British life-style: The assertion that commenting on a ‘man's baldness’ in the workplace is the equivalent to remarking on ‘the size of a woman's breasts’. There are not other problems?

8:56 09.11.2024 •

Tony Finn (pictured) has won claims of unfair and wrongful dismissal, whilst also being subjected to detriments and sex harassment relating to the baldness comment.
Photo: ‘The Daily Mail’

Calling a man 'bald' is considered sexual harassment, the High Court has ruled. Justice Ellenbogen agreed with the assertion that commenting on a man's baldness in the workplace is the equivalent to remarking on the size of a woman's breasts, ‘The Daily Mail’ reports.

In a recently released full judgement, a judge said that using the word about a man could breach equality laws because it is 'inherently related to sex'.

It follows a lengthy legal case brought by electrician Tony Finn who claimed he had been sexually harassed during a heated row at British Bung Company in 2019.

The employee claimed he was the victim of discrimination after supervisor Jamie King had called him a 'bald c***' during an argument on the shop floor.

Mr Finn took the West Yorkshire-based manufacturing group to an Employment Appeals Tribunal after he was dismissed  in 2021.

Mr. Finn saw the tribunal rule in his favour in February 2022. Although his former employers immediately appealed this decision.

However, in November 2023, the tribunal dismissed the British Bung Company's appeal, which centred on the argument that because both men and women can be bald - through choice or illness - that using the word in relation to a man could not be in breach of equality laws.

Overseeing the appeals process, Mrs. Justice Naomi Ellenbogen DBE stated that Mr. King's baldness remarks were 'inherently related to sex'.

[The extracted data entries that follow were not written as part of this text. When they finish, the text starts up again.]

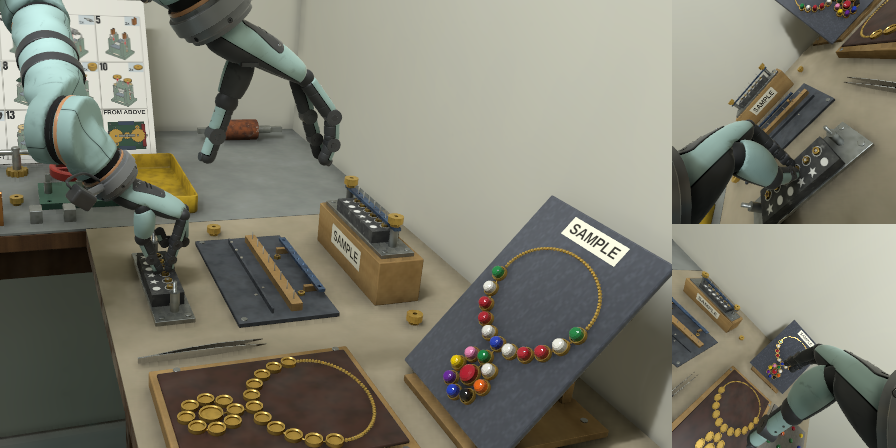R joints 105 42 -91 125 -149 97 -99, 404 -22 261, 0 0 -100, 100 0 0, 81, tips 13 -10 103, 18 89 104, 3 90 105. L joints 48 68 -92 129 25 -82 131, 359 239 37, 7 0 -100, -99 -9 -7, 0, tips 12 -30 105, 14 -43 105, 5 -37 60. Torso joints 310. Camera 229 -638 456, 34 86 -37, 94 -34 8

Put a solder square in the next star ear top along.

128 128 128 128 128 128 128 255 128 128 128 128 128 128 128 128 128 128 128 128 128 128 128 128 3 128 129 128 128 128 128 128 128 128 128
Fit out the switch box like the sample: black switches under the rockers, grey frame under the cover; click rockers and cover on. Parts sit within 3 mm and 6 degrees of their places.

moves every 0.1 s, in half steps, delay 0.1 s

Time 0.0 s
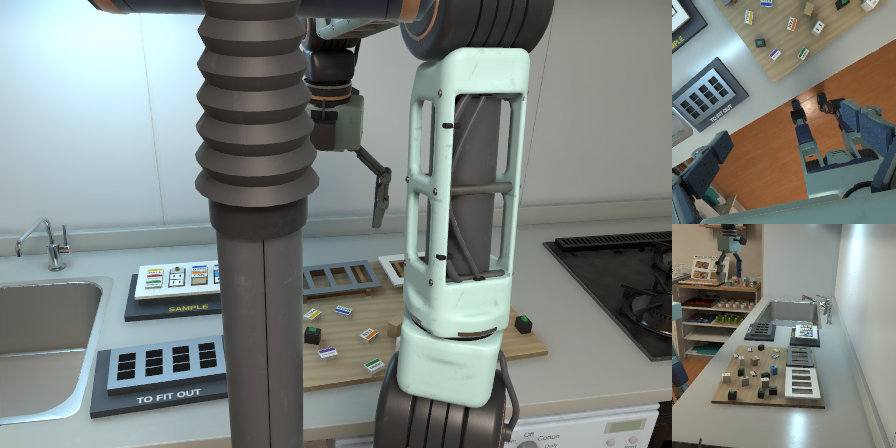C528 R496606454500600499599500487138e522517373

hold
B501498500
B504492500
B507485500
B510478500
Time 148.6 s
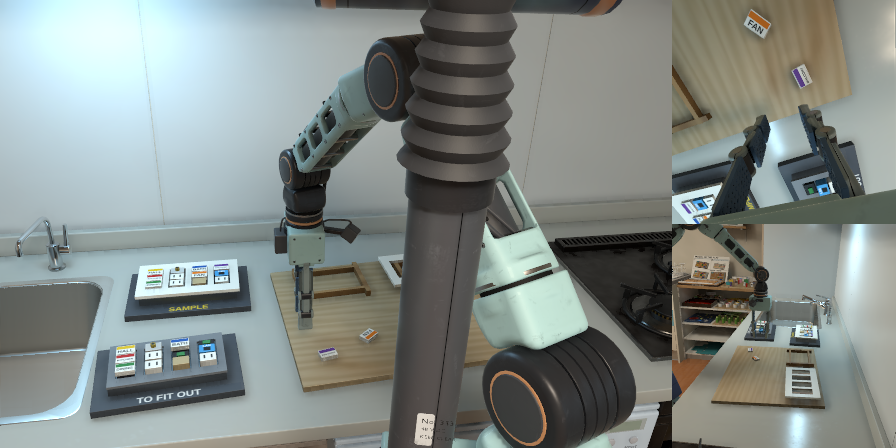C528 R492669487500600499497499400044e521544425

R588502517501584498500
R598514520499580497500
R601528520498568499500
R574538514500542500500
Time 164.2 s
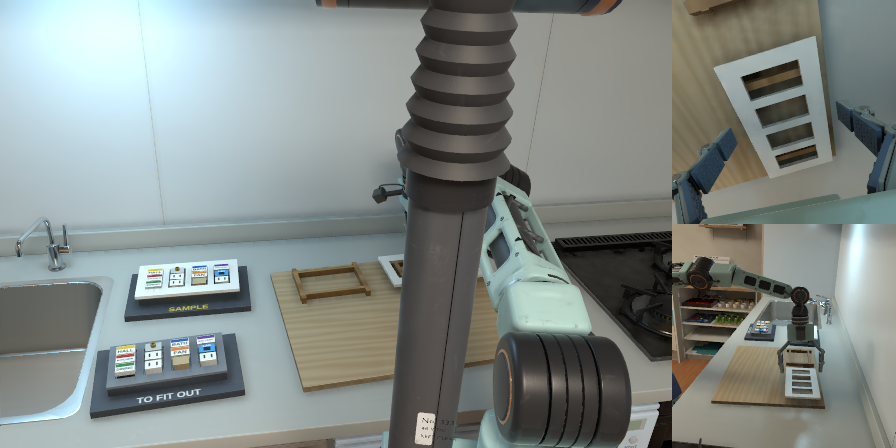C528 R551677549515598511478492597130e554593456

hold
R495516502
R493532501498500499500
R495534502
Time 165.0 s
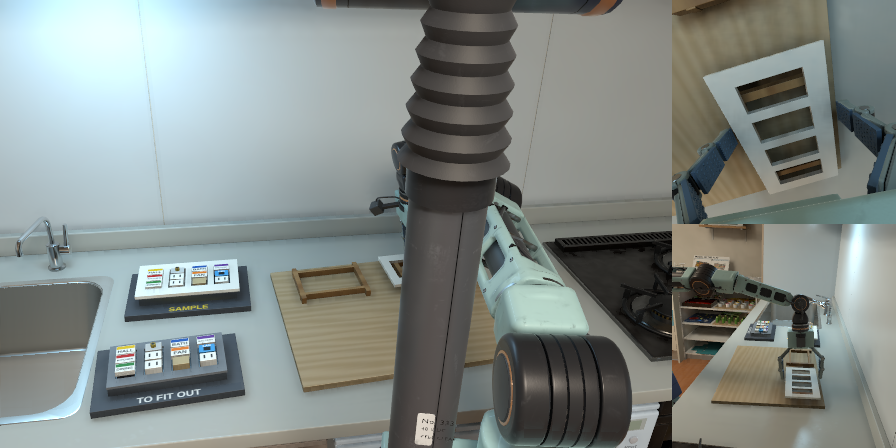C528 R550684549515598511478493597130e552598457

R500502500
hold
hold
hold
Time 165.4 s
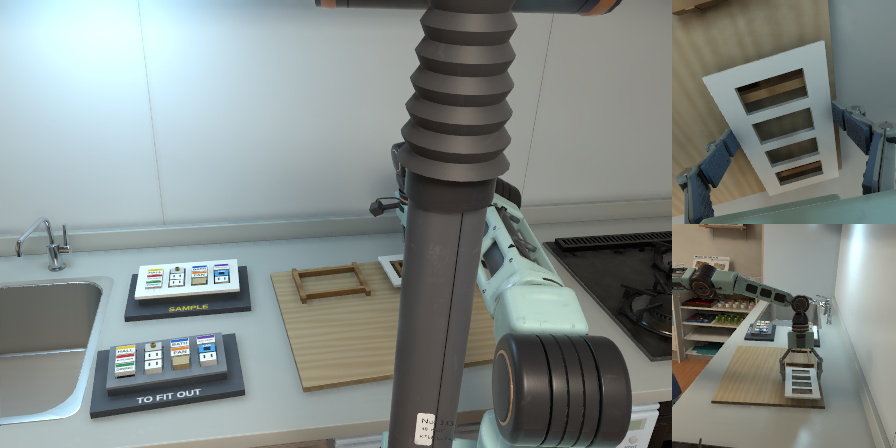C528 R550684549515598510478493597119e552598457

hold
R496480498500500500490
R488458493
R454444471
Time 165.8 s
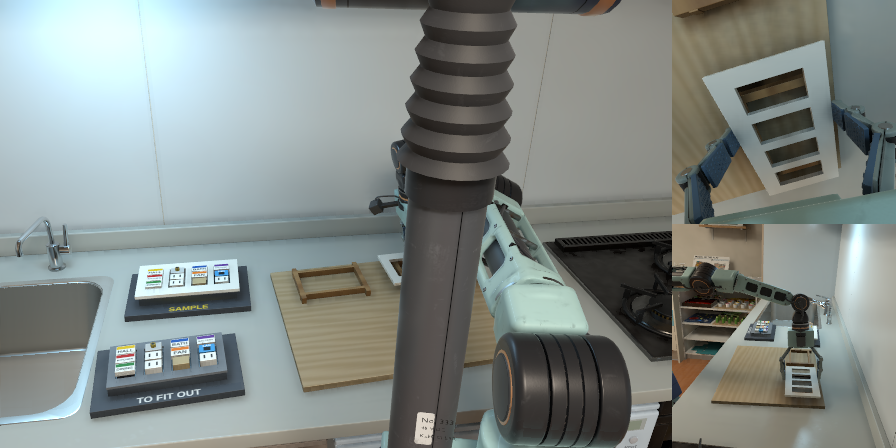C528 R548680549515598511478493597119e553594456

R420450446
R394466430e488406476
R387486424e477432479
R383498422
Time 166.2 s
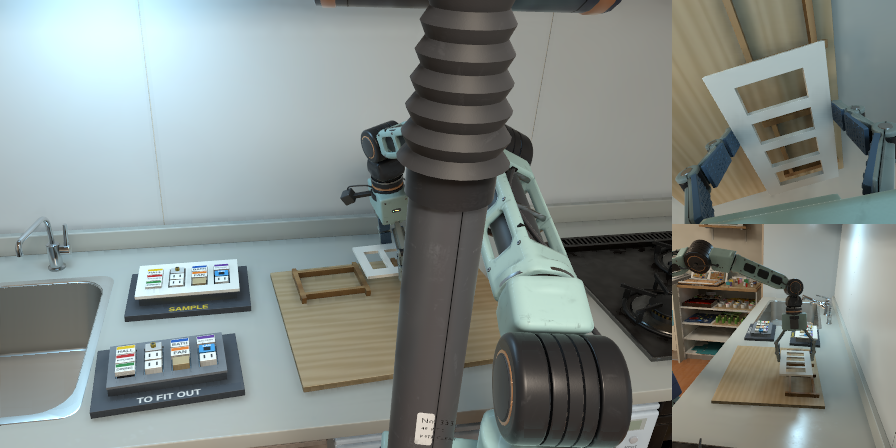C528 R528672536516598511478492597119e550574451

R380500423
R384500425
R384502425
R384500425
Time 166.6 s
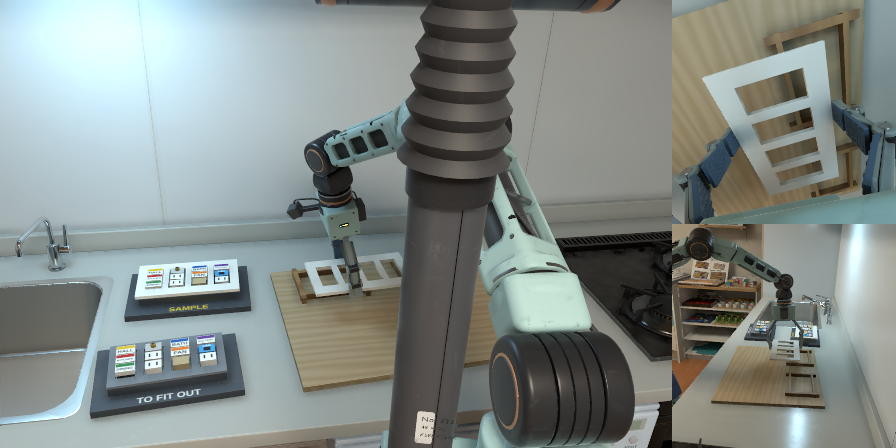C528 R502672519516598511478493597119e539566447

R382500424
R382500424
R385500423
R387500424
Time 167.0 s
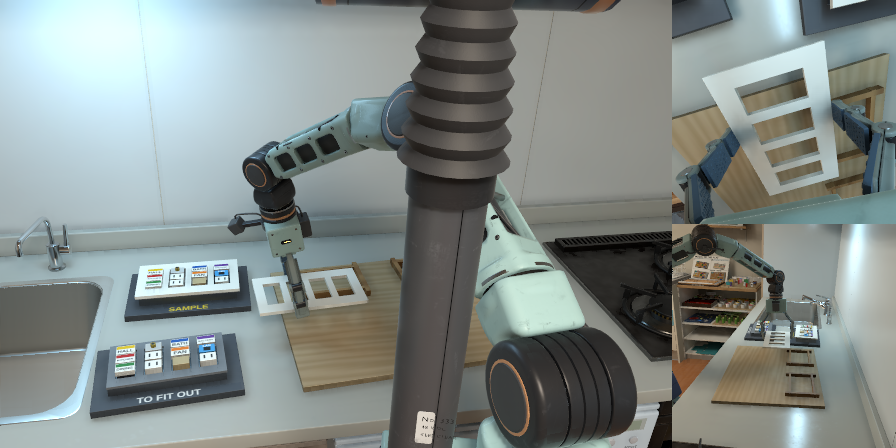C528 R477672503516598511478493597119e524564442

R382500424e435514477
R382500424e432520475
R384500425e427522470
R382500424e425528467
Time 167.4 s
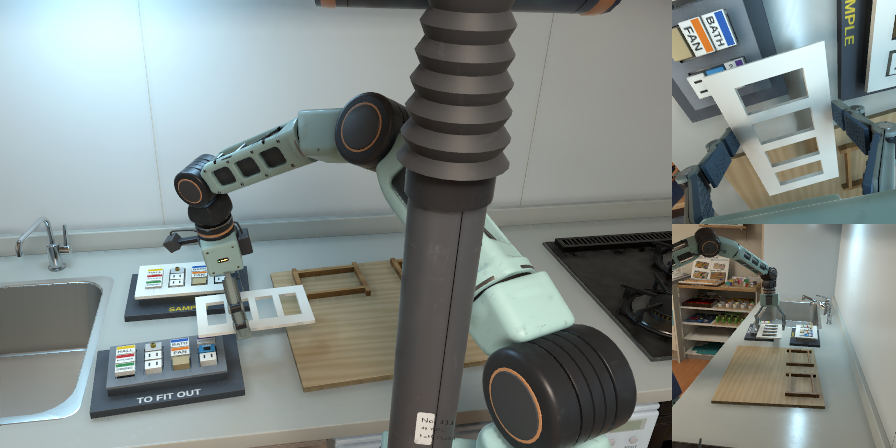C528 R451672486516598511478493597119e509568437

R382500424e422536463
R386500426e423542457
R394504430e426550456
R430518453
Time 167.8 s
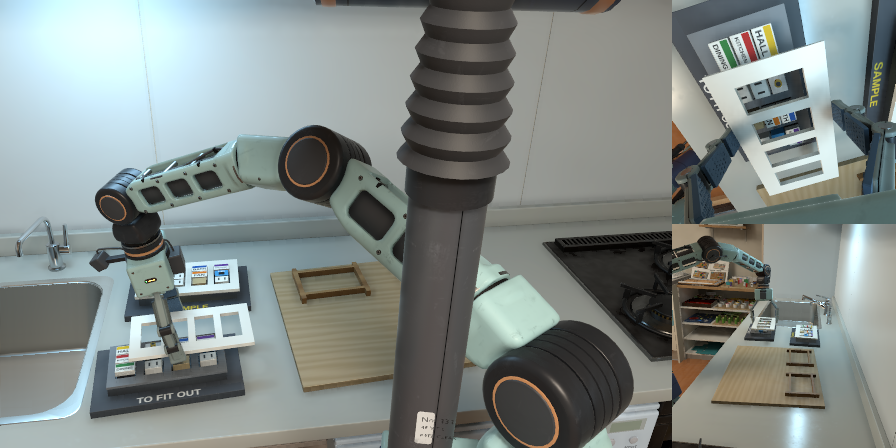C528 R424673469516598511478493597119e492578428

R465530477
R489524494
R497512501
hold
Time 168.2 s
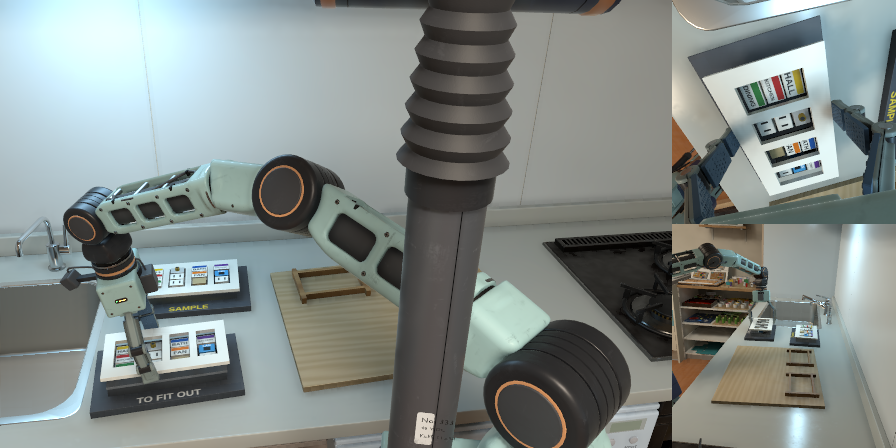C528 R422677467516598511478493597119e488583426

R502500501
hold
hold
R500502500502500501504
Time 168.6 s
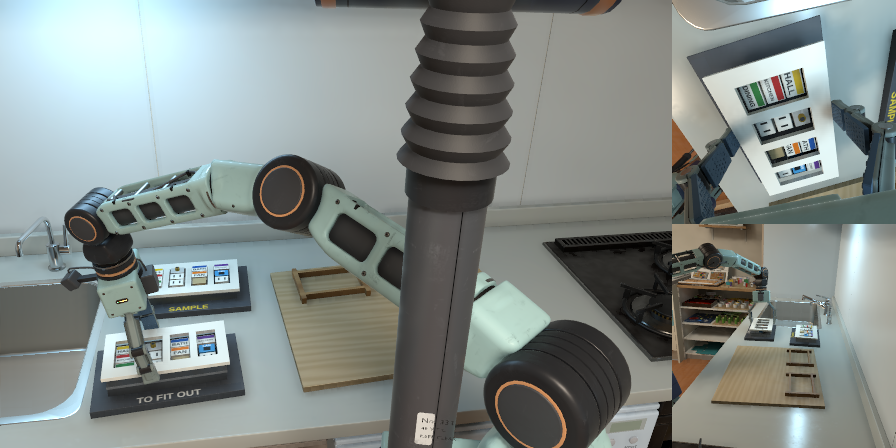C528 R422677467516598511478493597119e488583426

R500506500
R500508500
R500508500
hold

Justice Ellenbogen's ruling, which has just been published in full, now paves the way for Mr. Finn to receive compensation more than five years after he was first insulted.

Justice Ellenbogen agreed with the assertion that commenting on a man's baldness in the workplace is the equivalent to remarking on the size of a woman's breasts.

'In concluding, rightly, that baldness is more prevalent in men, the tribunal was not importing questions of disparate adverse impact into its reasoning.

'Rather it was recognising the fact that the characteristic by reference to which Mr King had chosen to abuse [Mr Finn] was more prevalent in people of [Mr Finn]’s gender, more likely to be directed at such people, and, as such, inherently related to sex', Justice Ellenbogen stated.